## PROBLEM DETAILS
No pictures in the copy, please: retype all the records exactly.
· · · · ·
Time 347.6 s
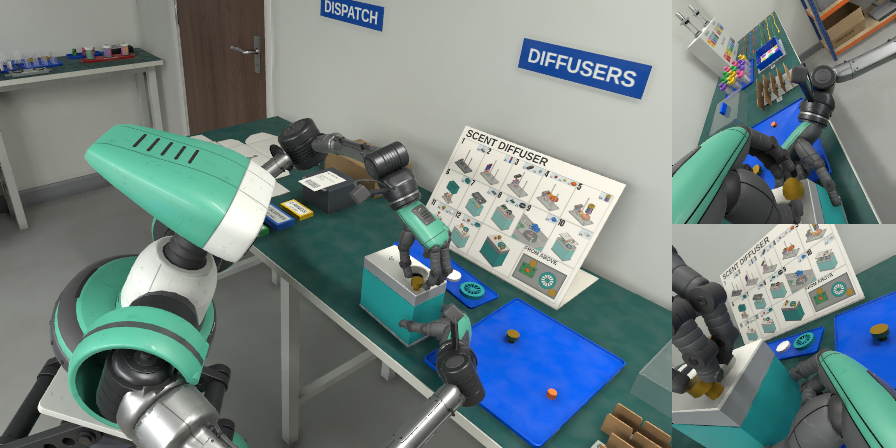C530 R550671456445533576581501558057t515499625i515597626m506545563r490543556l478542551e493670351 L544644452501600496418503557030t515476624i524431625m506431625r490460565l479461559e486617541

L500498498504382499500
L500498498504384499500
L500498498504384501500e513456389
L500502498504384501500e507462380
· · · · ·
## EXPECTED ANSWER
Time 347.6 s
C530 R550671456445533576581501558057t515499625i515597626m506545563r490543556l478542551e493670351 L544644452501600496418503557030t515476624i524431625m506431625r490460565l479461559e486617541

L500498498504382499500
L500498498504384499500
L500498498504384501500e513456389
L500502498504384501500e507462380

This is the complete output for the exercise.